Les expositions s’y suivent à une cadence soutenue. Les vernissages ont lieu en général le vendredi en fin de journée. Suivant les saisons, sous des abris de jardin devant le parvis, ou en plein air avec, par temps de Mistral, des nappes de table qui gondolent, à renverser verres et « finger food ».
Les invités sont de tout bord : élèves des beaux-arts du coin, artistes confirmés, mécènes, personnalités du monde culturel, élus. Il y a les vestes en velours côtelé, les pulls tachés, les jeans, les hommes en noir, les looks branchés ou costumes cravates et tailleurs, en fonction du personnage que l’on doit jouer, que chacun c’est choisi.
Il y en a qui ont un petit creux et qui passent et repassent devant le buffet.
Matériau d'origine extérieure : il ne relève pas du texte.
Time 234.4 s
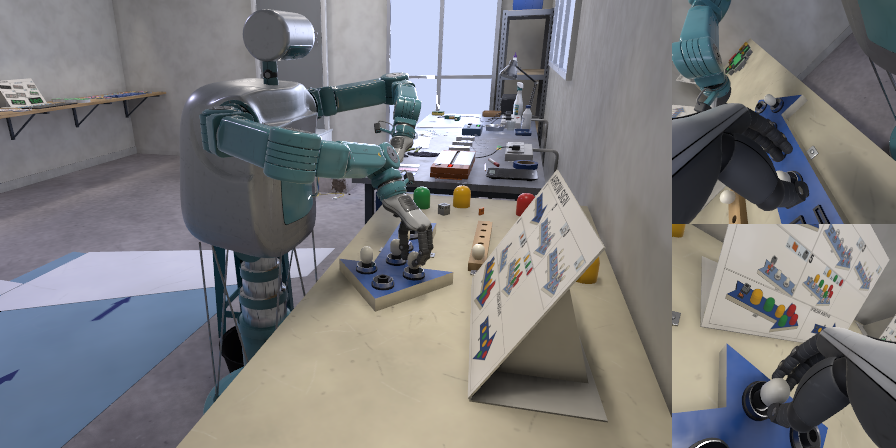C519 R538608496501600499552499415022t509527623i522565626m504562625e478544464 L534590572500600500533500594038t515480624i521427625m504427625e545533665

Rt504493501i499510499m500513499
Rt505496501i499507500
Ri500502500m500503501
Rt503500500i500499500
On discute aux gestes amples, ou en passant la main dans les cheveux, nonchalamment, l’air pensif. On s’embrasse, on salue, on piste le reporter ou correspondant local. Il y a discours et applaudissements. Le protocole est respecté. Par fois quelqu’un est seul, solitaire dans son coin et ne semble connaître personne.
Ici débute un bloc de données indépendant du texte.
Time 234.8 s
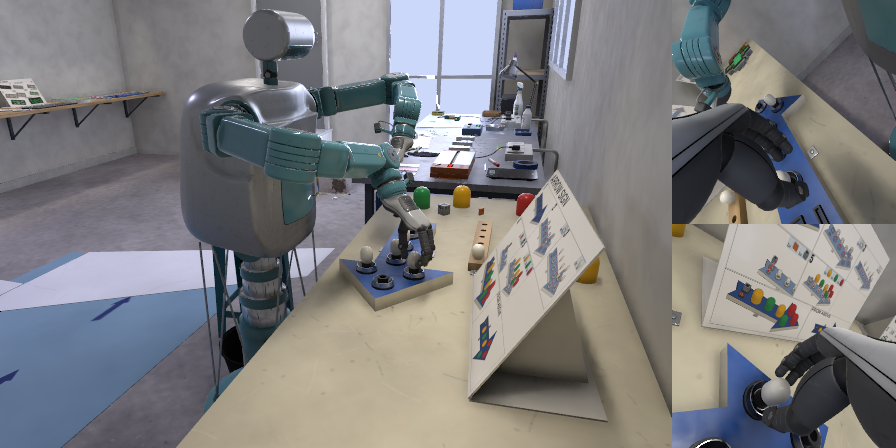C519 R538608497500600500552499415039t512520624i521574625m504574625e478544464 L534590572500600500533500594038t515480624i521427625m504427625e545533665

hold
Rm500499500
J’observe d’en haut de ma fenêtre. Je ne reconnais personne. Ce n’est plus mon monde.
Pour chaque exposition il y a de grands panneaux accrochés aux grilles du jardin, portant en grandes lettres le nom de l’artiste sur fond d’une de ses œuvres. Un jeudi en sortant de la bouche du parking souterrain en face de l’Hôtel des Arts, j’ai vu les grands panneaux jaunes et marron et reconnu le nom du peintre.
Je montais l’escalier du parking vers la sortie. A cet endroit, quand on arrive en haut pour se diriger vers le passage pour piétons, le regard croise toujours un instant les panneaux de l’Hôtel des Arts. Très grands, ils se répètent plusieurs fois sur la grille et encore plus immenses sur la façade.
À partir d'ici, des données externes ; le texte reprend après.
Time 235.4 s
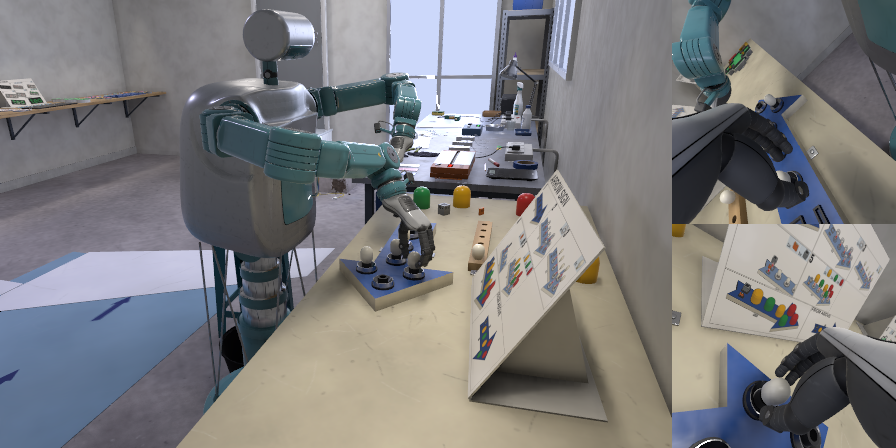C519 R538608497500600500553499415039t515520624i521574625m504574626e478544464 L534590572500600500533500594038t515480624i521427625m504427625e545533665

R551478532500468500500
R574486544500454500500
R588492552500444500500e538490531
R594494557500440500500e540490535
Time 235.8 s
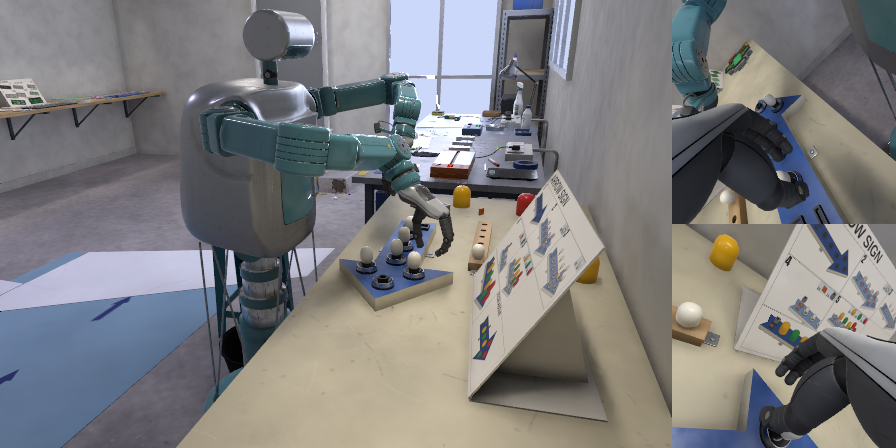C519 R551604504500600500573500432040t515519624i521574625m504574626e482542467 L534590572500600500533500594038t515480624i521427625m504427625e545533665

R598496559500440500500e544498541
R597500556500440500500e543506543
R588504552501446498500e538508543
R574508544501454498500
Ce jour là de nouveaux panneaux avaient été accrochés et j’ai souri. Sur l’artère principale de la grande ville, en jaune, noir et marron on lisait le nom couleur seigle du peintre. Arrêtée au feu du passage, je regardais les tableaux et petit à petit les souvenirs oubliés revenaient. J’étais heureuse comme pour un ami qui allait enfin être exposé. Qu’en aurait pensé le peintre ? Je me suis dit que j’irai voir ses tableaux la semaine suivante, pour refaire le puzzle dans ma tête.
Une semaine plus tard, je décidais de ranger ma bibliothèque. Il y avait des livres partout dans ma maison. Je manque de place. Dehors il faisait froid, le mistral empêchait le printemps de s’installer. Je tournais en rond. Souvent dans ces cas je range pour me sentir utile, pour aller mieux. Pour réfléchir en travaillant.
En rangeant j’ai retrouvé sur la planche la plus haute, le livre de la femme du peintre. J’étais contente et voulais le mettre de côté pour le lire le soir après le travail comme récompense. Une heure plus tard assise sur un coussin au milieu de dizaines de piles de livres je remontais le temps en illustrant ma lecture des souvenirs de l’atelier figé. En relisant l’histoire de la lutte de cette homme, puis du couple, puis de toute une famille je me disais que cette lutte avait fini par devenir l’essence même de leurs vies de leur histoire.
Le lendemain je suis aller voir les tableaux, puis j’ai acheté le catalogue de l’exposition, comme pour me faire pardonner de n’avoir pu voir dans chaque tableau exposé à l’Hôtel des Arts autre chose que cette lutte. Pas l’œuvre telle que le peintre l’avait projetée.